Key subdirectories within src/Sharpy.Compiler/ not covered above:

Path Purpose
Analysis/ControlFlow/ ControlFlowGraph, ControlFlowGraphBuilder, BasicBlock
Diagnostics/ DiagnosticBag, DiagnosticCodes, DiagnosticRenderer, CompilationMetrics
Discovery/ CLR type discovery: ClrTypeMapper, CachedModuleDiscovery
Shared/ CSharpKeywords (keyword escaping), CSharpTypeNames (collection type constants), NameMangler
Discovery/Caching/ OverloadIndex, OverloadIndexCache, AssemblyIdentity
Model/ CompilationUnit, CompilationUnitFactory, ProjectModel
Logging/ ICompilerLogger, StructuredLogger, ConsoleCompilerLogger, NullLogger
Project/ ProjectCompiler (8 partial files), SpyProject, DependencyGraph
Services/ CompilerServices, CompilerServicesBuilder (adapter pattern)
Text/ ILocatable, SourceText, TextSpan
Utilities/ EditDistance, PathNormalizer

CI/CD

.github/workflows/:

  • dotnet10.yml — Active; tests on .NET 10
  • docs.yml — Deploy documentation (mkdocs + playground)
  • python-build-tools.yml — Runs pytest for build_tools/ on Python 3.12
  • benchmarks.yml — Performance benchmarks
  • vscode-extension.yml — VS Code extension CI

An .editorconfig at the repo root enforces C# formatting and naming conventions.

MCP Servers for Codebase Navigation

Three MCP servers provide structural codebase understanding.
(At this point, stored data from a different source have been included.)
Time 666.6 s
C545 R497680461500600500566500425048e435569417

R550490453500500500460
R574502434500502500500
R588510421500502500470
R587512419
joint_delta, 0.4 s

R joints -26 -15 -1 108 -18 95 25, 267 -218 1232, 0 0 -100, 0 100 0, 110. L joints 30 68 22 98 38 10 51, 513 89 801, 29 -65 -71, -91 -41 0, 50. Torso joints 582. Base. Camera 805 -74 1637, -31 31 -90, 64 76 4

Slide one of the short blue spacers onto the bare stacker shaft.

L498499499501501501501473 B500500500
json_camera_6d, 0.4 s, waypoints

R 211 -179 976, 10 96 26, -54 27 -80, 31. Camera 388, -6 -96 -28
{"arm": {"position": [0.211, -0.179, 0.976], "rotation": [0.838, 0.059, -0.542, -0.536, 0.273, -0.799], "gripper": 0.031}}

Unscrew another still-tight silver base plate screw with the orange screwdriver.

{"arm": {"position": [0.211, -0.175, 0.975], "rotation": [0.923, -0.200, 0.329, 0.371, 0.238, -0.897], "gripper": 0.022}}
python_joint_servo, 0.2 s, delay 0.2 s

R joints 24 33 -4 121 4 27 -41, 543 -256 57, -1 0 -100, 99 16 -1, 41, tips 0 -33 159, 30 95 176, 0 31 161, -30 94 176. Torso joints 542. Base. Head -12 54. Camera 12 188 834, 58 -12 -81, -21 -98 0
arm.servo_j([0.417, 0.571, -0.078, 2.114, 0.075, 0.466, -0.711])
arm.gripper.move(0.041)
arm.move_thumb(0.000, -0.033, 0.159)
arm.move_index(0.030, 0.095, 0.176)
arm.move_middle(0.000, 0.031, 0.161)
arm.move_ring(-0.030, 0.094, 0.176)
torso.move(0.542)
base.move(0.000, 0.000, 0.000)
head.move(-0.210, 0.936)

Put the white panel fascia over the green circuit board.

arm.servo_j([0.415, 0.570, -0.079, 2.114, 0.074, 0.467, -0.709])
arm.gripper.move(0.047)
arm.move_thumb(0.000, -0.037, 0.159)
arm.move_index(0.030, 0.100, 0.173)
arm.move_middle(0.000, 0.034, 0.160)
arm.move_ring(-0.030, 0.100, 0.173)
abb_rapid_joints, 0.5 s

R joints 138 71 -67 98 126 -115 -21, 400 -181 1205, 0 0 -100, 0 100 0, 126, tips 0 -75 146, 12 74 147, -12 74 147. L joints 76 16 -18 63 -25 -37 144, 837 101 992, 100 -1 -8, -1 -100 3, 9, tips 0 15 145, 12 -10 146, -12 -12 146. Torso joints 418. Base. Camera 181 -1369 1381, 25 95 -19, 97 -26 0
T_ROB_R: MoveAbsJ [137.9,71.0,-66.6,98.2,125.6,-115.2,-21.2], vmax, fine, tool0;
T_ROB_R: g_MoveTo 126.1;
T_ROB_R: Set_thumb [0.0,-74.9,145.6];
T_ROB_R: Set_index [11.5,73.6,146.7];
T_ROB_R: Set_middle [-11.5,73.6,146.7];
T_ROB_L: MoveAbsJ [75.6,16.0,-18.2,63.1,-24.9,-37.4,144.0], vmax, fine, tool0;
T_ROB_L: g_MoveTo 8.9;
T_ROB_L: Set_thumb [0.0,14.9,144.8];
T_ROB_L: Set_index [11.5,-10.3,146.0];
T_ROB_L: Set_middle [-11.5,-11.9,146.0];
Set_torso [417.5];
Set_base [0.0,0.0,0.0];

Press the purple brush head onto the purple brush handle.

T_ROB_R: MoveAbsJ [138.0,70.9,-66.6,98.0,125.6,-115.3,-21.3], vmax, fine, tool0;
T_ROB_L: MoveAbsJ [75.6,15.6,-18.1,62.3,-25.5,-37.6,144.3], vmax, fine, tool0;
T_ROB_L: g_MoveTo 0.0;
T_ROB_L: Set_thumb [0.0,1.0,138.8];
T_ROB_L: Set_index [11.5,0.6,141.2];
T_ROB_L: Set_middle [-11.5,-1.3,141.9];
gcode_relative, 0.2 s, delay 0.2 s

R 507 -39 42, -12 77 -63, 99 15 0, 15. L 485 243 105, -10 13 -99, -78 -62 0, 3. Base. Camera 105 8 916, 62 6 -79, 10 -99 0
Prefer them over raw Grep/Glob/Read for structural queries.

Availability: MCP servers are configured in .mcp.json. If a server is not connected in the current session, fall back to the next option in the decision guide below.

Decision Guide

Find a file by name/pattern?              → Glob
Search text/regex across files?            → Grep
Search strings/comments/non-symbol text?   → Grep
Symbol definition, callers, shape?         → Serena (find_symbol, find_referencing_symbols)
Edit a whole method/function?              → Serena (replace_symbol_body)
Edit a few lines within a method?          → Edit (or Serena replace_content)
Code review (risk-scored)?                 → code-review-graph (detect_changes + get_review_context)
Impact analysis, call chains, dead code?   → code-review-graph (get_impact_radius, query_graph, refactor_tool)
Architecture overview, communities?        → code-review-graph (get_architecture_overview, list_communities)
Complexity triage?                         → CodeGraphContext (find_most_complex_functions)

Serena (Symbol-Level Navigation & Editing)

LSP-powered, symbol-aware operations: find_symbol, find_referencing_symbols, get_symbols_overview, replace_symbol_body, insert_before_symbol/insert_after_symbol, rename_symbol.

code-review-graph (Knowledge Graph)

Persistent incremental graph (auto-updates via hooks). Key tools: detect_changes, get_review_context, get_impact_radius, get_affected_flows, query_graph (callers_of/callees_of/imports_of/tests_for), semantic_search_nodes, get_architecture_overview, refactor_tool.

CodeGraphContext (Architecture & Relationship Queries)

Graph database for deep analysis: analyze_code_relationships, find_dead_code, find_most_complex_functions, find_code, execute_cypher_query. First-time setup: Run add_code_to_graph on src/Sharpy.Compiler/ and src/Sharpy.Core/.